Het koptische Kerstfeest is in Nederland gelukkig rustig verlopen. In Amsterdam, Utrecht en Eindhoven konden de kerkgangers op 7 januari probleemloos samenkomen in hun kerkgebouwen. Dat sprak niet vanzelf, na de bloedige aanslag in Alexandrië en de bekendmaking dat de Nederlandse koptische kerken op de lijst van al-Qaeda staan. Het meest bijzondere in de gebeurtenissen is, dat landelijke moslimorganisaties bij monde van hun woordvoerders hebben aangeboden mee te helpen de gebouwen tijdens het Kerstfeest te beveiligen.
Dit is een mooie ontwikkeling. Deze kant moet het op. Als we willen werken aan onderling vertrouwen tussen moslims, christenen en andere Nederlanders, zullen dit soort solidariteitsacties nodig blijven. Het is een behoorlijk grote stap. Moslims nemen afstand van al-Qaeda, dat zegt namens de gehele moslimwereld te spreken, en ze komen op voor mensen die de islam niet als ware godsdienst erkennen. Het is een mentale stap en een moedige stap.
Mentaal vraagt het van de moslims dat ze bereid en in staat zijn tot het leveren van kritiek naar binnen, naar de moslimwereld. Dat is niet aan alle moslims gegeven. Het hemd is nader dan de rok. Deze houding wordt bemoeilijkt door het feit dat moslims een minderheid vormen en zelf vaak het gevoel hebben te worden achtergesteld en als achterlijk te worden beschouwd. Ook de zedeloosheid in de westerse samenleving geeft aan traditionele moslims gemakkelijk het idee van ‘wij tegen de rest’. Om dan aan die samenleving openlijk de innerlijke verdeeldheid toe te geven en daarmee eigen zwakheid te tonen, spreekt niet vanzelf. Daar past waardering voor.
Moedig is de stap, omdat teroristische moslimorganisaties ook erop uit zijn ook de moslimwereld in een angstgreep te houden. Dat officiële islamitische organisaties zich niet laten intimideren en publiekelijk afstand nemen, is een uiting van lef. Ze zijn een voorbeeld voor al hun geloofsbroeders en -zusters.
Nu realiseer ik me wel dat deze solidariteit speciaal gericht is op een traditionele kerkgemeenschap. Traditionele kerken hebben in het Midden-Oosten altijd een beschermde status gehad. Dit zegt nog niet veel over de houding van de moslimgemeenschap tegenover jongere kerken, die vaak ook bekeerde moslims in hun gelederen hebben. De onverdraagzaamheid tegenover bekeringen uit de islam tot het christelijk geloof is nog steeds groot. En de manier waarop die onverdraagzaamheid door sommigen in dreigementen en wraakacties wordt vertaald, is beklemmend. Veel bekeerde alielzoekers in Nederland kunnen erover meepraten. In de vrije westerse maatschappij zou dat niet mogen gebeuren.

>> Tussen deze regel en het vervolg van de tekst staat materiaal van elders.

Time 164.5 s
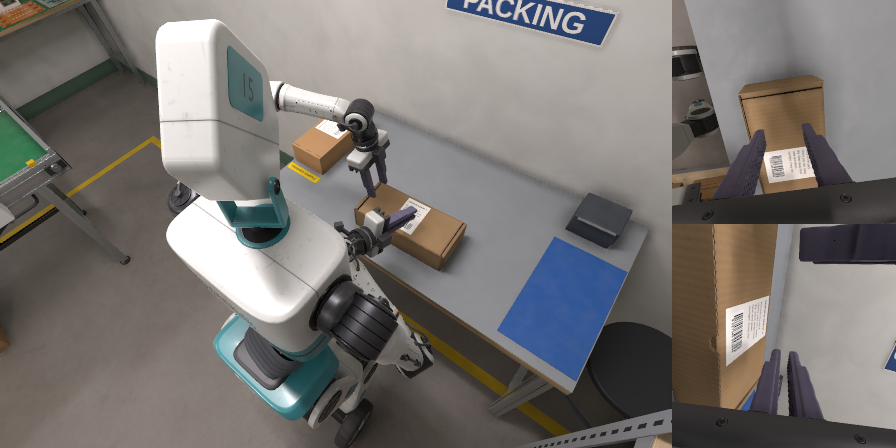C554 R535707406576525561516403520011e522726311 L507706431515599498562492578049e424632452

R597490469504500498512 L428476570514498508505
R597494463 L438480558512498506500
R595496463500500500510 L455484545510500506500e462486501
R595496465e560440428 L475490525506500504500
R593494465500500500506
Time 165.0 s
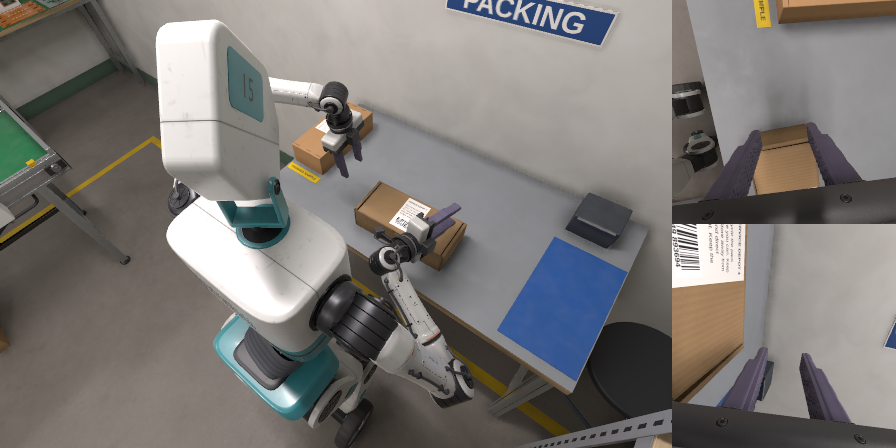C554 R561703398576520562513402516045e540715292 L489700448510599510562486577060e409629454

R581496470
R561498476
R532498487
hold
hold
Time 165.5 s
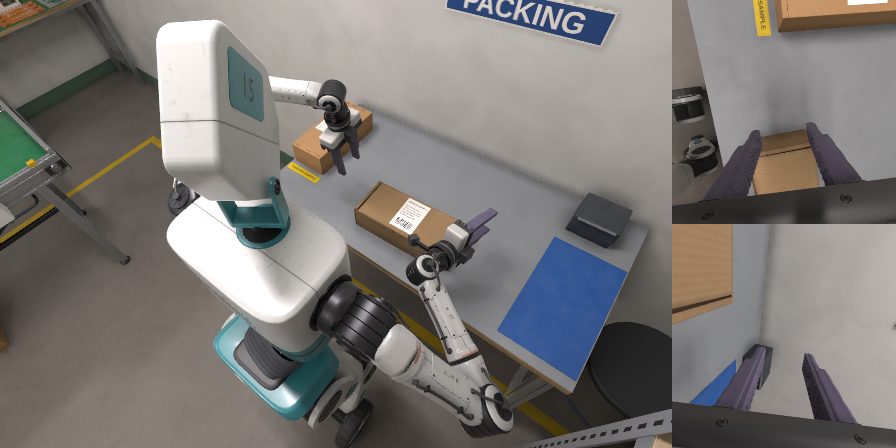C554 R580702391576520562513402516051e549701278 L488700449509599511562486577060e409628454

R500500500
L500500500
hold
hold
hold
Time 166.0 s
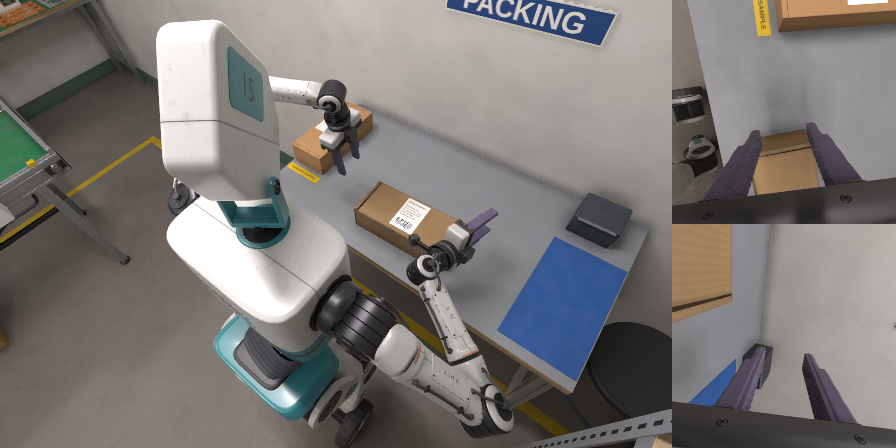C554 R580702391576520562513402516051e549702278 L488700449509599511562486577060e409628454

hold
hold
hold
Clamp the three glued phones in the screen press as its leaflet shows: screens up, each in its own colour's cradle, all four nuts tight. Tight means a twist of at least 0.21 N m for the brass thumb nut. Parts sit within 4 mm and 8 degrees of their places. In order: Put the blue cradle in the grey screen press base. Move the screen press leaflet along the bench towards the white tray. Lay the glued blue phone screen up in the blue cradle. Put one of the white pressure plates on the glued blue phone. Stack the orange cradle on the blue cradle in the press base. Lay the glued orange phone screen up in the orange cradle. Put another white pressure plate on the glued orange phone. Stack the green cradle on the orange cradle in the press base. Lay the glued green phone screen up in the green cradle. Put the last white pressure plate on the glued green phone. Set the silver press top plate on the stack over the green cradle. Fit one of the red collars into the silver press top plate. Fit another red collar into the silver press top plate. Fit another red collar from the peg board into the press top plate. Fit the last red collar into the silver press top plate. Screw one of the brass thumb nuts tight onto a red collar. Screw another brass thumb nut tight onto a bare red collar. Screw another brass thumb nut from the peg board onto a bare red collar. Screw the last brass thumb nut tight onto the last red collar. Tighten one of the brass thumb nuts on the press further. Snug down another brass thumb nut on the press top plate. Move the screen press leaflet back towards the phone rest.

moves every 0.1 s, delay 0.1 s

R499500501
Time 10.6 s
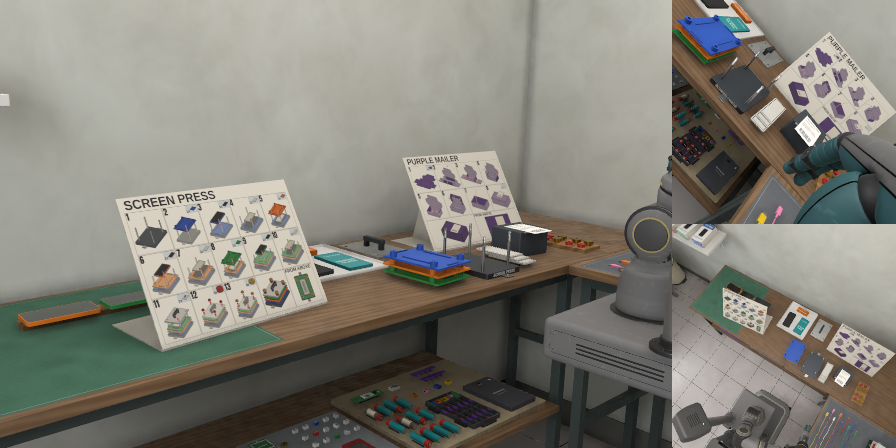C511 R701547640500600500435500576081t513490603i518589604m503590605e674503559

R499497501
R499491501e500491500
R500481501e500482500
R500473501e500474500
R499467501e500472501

Eén kanttekening daarbij wel. Hoelang heeft de christenheid erover gedaan om anders gelovigen in hun midden of elders te accepteren? Ik denk aan jodenvervolgingen, kruistochten, inquisitie, brandstapels. In het Oude Testament werd de overgang naar een heidense godsdienst bestraft met de dood. De ene ware God is het waard te worden gediend. Ontrouw aan Hem werd door Hem bezocht tot in de derde en de vierde generatie van hen die Hem haatten.
Is dit achterhaald? Ons gevoel zegt van wel. Maar waar komt dat gevoel vandaan? Uit het Nieuwe Testament? Maar in de multireligieuze samenleving waarin het evangelie zijn eerste verspreiding kreeg, was er geen andere optie dan de heidense meerderheid te accepteren. Wij zijn natuurlijk gevormd door de Verlichting, waarin de protesten tegen de oorlogen en vervolgingen om het geloof steeds luider werden. Ik zeg dit niet om daarmee het belang van godsdienstvrijheid te bestrijden, maar wel om enig begrip en geduld te vragen voor de onverdraagzame houding van moslims bij overgangen van soortgenoten naar een ander geloof. Dat neemt niet weg dat ook hier aan acceptatie moet worden gewerkt. De onderlinge solidariteit tegen het terrorisme is een hoopvol begin.